Big business and blogs

On Guy Kawasaki’s blog, I found a link to a podcast interview with PodTech’s Jennifer Jones talking to Jennifer McClure of the Society for New Communications Research.

McClure talks about ways that large organizations like IBM can embrace blogging as one way to talk directly to customers and employees. Not the corporate-PR type blog, but true individual voices.

Organizations are going to be more successful if they listen better, and listening starts internally and… will be taken externally…

Think about an IBM that has thousands of employees… they not only have voices, they have ears… so IBM has the ability to listen much better…

IBM, according to McClure, encourages employees to blog, and thousands of them have. IBM’s James Snell posted company blog guidelines.

As McClure says, companies have the opportunity to use and learn from what their employees and customers are saying (rather than tracking down the miscreants and setting them straight).

Similarly, it would be “very new” for many companies to post on an internal wiki “this is what we’re thinking about — do you have any opinions or ideas?”

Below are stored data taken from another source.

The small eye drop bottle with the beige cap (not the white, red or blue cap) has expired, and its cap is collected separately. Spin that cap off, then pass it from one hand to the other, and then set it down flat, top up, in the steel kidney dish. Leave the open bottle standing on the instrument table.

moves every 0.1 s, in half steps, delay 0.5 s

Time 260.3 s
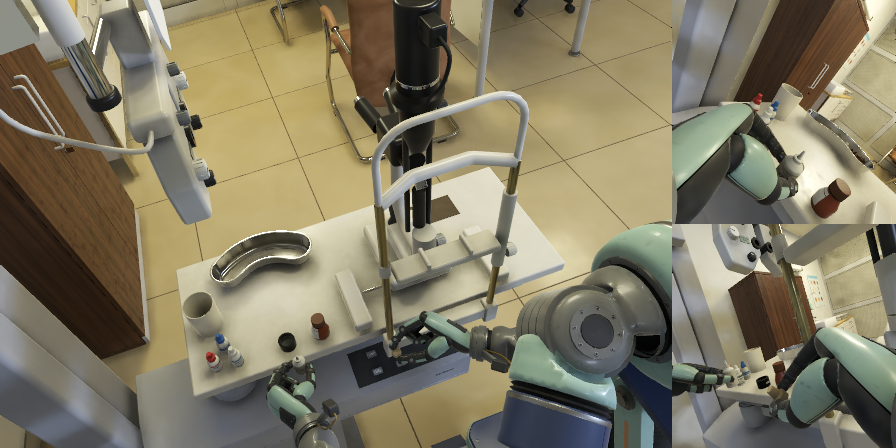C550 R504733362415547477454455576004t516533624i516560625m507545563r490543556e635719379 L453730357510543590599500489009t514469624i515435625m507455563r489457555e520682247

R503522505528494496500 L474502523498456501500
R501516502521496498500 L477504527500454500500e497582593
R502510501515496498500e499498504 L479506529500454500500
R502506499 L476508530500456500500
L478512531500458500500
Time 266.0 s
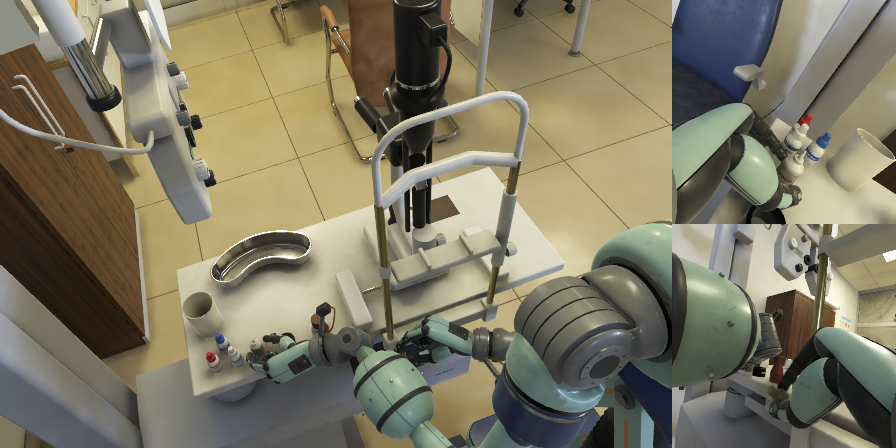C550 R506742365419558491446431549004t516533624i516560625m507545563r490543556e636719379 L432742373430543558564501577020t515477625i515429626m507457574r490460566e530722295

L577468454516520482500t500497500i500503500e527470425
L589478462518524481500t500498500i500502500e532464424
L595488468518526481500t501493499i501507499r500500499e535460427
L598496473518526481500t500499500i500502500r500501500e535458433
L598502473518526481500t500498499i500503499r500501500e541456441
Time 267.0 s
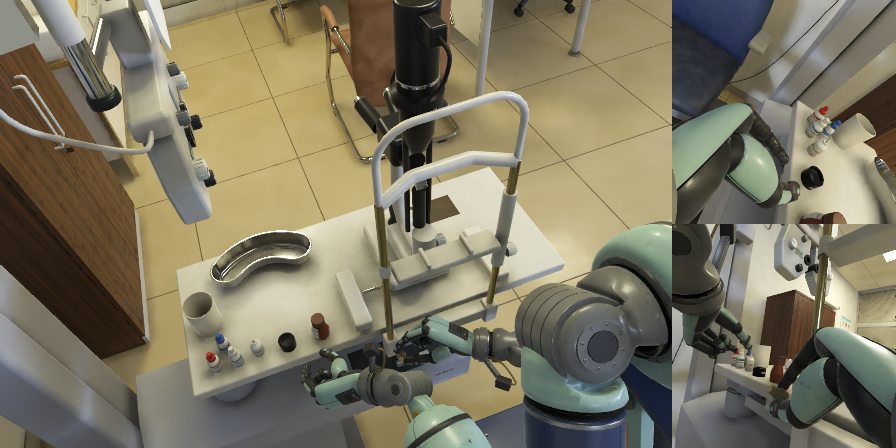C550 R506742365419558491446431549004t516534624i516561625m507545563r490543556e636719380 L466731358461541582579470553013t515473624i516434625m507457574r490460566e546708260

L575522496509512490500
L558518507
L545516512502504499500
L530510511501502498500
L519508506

2 thoughts on “Big business and blogs

  1. Harold:

    I should have made clearer that “very new” was my paraphrase of McClure. I took her to be saying that in many large organizations, it would be unusual to float an idea or possible change past employees and ask for their input before making a decision.

    I remember clearly a “change management process” at one large firm that boiled down to upper management telling the affected groups of employees “your groups are merging and you will work in new ways, starting today.”